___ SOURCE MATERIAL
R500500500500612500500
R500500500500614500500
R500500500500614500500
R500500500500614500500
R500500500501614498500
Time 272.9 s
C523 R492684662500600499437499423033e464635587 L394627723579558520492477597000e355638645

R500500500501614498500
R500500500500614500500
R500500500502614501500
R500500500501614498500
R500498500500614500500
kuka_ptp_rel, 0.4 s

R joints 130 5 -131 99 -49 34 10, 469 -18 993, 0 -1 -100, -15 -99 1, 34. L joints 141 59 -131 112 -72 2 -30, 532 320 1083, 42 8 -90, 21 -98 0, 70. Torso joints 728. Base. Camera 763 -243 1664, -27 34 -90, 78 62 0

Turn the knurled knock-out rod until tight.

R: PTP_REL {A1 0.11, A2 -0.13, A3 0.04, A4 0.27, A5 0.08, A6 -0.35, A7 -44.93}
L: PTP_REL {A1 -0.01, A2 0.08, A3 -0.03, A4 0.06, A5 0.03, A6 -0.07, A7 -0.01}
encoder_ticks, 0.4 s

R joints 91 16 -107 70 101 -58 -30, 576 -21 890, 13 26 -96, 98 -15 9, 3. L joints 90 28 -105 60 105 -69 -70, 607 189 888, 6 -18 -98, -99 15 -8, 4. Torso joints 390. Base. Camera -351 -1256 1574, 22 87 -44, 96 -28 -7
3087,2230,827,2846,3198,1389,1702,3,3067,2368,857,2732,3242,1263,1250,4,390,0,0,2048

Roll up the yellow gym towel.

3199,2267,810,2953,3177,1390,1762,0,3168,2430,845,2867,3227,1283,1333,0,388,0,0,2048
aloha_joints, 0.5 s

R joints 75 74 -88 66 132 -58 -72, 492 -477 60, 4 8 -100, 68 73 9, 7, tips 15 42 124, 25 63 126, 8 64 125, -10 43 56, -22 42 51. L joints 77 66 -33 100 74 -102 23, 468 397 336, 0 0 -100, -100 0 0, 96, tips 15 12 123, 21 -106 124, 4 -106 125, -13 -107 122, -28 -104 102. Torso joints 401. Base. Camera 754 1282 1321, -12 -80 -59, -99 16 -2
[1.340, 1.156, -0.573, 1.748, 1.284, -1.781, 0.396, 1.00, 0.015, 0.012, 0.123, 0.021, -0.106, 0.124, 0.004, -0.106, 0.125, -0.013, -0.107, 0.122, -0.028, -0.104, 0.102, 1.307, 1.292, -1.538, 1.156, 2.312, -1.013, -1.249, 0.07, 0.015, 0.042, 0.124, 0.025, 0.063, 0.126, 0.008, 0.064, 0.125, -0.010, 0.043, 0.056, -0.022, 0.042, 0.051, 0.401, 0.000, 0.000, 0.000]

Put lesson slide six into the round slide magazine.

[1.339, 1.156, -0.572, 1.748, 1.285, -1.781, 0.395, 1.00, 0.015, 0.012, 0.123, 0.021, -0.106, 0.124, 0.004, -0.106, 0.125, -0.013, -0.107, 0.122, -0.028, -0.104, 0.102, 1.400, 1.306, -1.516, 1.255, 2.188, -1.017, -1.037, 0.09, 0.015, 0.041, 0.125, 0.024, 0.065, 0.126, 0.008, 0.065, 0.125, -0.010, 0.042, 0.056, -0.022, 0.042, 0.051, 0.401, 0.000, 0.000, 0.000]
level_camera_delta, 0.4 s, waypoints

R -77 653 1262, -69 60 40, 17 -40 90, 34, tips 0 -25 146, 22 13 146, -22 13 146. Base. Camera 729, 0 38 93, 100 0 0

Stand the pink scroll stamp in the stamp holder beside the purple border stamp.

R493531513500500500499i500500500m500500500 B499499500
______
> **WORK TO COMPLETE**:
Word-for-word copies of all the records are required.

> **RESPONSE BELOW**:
R500500500500612500500
R500500500500614500500
R500500500500614500500
R500500500500614500500
R500500500501614498500
Time 272.9 s
C523 R492684662500600499437499423033e464635587 L394627723579558520492477597000e355638645

R500500500501614498500
R500500500500614500500
R500500500502614501500
R500500500501614498500
R500498500500614500500
kuka_ptp_rel, 0.4 s

R joints 130 5 -131 99 -49 34 10, 469 -18 993, 0 -1 -100, -15 -99 1, 34. L joints 141 59 -131 112 -72 2 -30, 532 320 1083, 42 8 -90, 21 -98 0, 70. Torso joints 728. Base. Camera 763 -243 1664, -27 34 -90, 78 62 0

Turn the knurled knock-out rod until tight.

R: PTP_REL {A1 0.11, A2 -0.13, A3 0.04, A4 0.27, A5 0.08, A6 -0.35, A7 -44.93}
L: PTP_REL {A1 -0.01, A2 0.08, A3 -0.03, A4 0.06, A5 0.03, A6 -0.07, A7 -0.01}
encoder_ticks, 0.4 s

R joints 91 16 -107 70 101 -58 -30, 576 -21 890, 13 26 -96, 98 -15 9, 3. L joints 90 28 -105 60 105 -69 -70, 607 189 888, 6 -18 -98, -99 15 -8, 4. Torso joints 390. Base. Camera -351 -1256 1574, 22 87 -44, 96 -28 -7
3087,2230,827,2846,3198,1389,1702,3,3067,2368,857,2732,3242,1263,1250,4,390,0,0,2048

Roll up the yellow gym towel.

3199,2267,810,2953,3177,1390,1762,0,3168,2430,845,2867,3227,1283,1333,0,388,0,0,2048
aloha_joints, 0.5 s

R joints 75 74 -88 66 132 -58 -72, 492 -477 60, 4 8 -100, 68 73 9, 7, tips 15 42 124, 25 63 126, 8 64 125, -10 43 56, -22 42 51. L joints 77 66 -33 100 74 -102 23, 468 397 336, 0 0 -100, -100 0 0, 96, tips 15 12 123, 21 -106 124, 4 -106 125, -13 -107 122, -28 -104 102. Torso joints 401. Base. Camera 754 1282 1321, -12 -80 -59, -99 16 -2
[1.340, 1.156, -0.573, 1.748, 1.284, -1.781, 0.396, 1.00, 0.015, 0.012, 0.123, 0.021, -0.106, 0.124, 0.004, -0.106, 0.125, -0.013, -0.107, 0.122, -0.028, -0.104, 0.102, 1.307, 1.292, -1.538, 1.156, 2.312, -1.013, -1.249, 0.07, 0.015, 0.042, 0.124, 0.025, 0.063, 0.126, 0.008, 0.064, 0.125, -0.010, 0.043, 0.056, -0.022, 0.042, 0.051, 0.401, 0.000, 0.000, 0.000]

Put lesson slide six into the round slide magazine.

[1.339, 1.156, -0.572, 1.748, 1.285, -1.781, 0.395, 1.00, 0.015, 0.012, 0.123, 0.021, -0.106, 0.124, 0.004, -0.106, 0.125, -0.013, -0.107, 0.122, -0.028, -0.104, 0.102, 1.400, 1.306, -1.516, 1.255, 2.188, -1.017, -1.037, 0.09, 0.015, 0.041, 0.125, 0.024, 0.065, 0.126, 0.008, 0.065, 0.125, -0.010, 0.042, 0.056, -0.022, 0.042, 0.051, 0.401, 0.000, 0.000, 0.000]
level_camera_delta, 0.4 s, waypoints

R -77 653 1262, -69 60 40, 17 -40 90, 34, tips 0 -25 146, 22 13 146, -22 13 146. Base. Camera 729, 0 38 93, 100 0 0

Stand the pink scroll stamp in the stamp holder beside the purple border stamp.

R493531513500500500499i500500500m500500500 B499499500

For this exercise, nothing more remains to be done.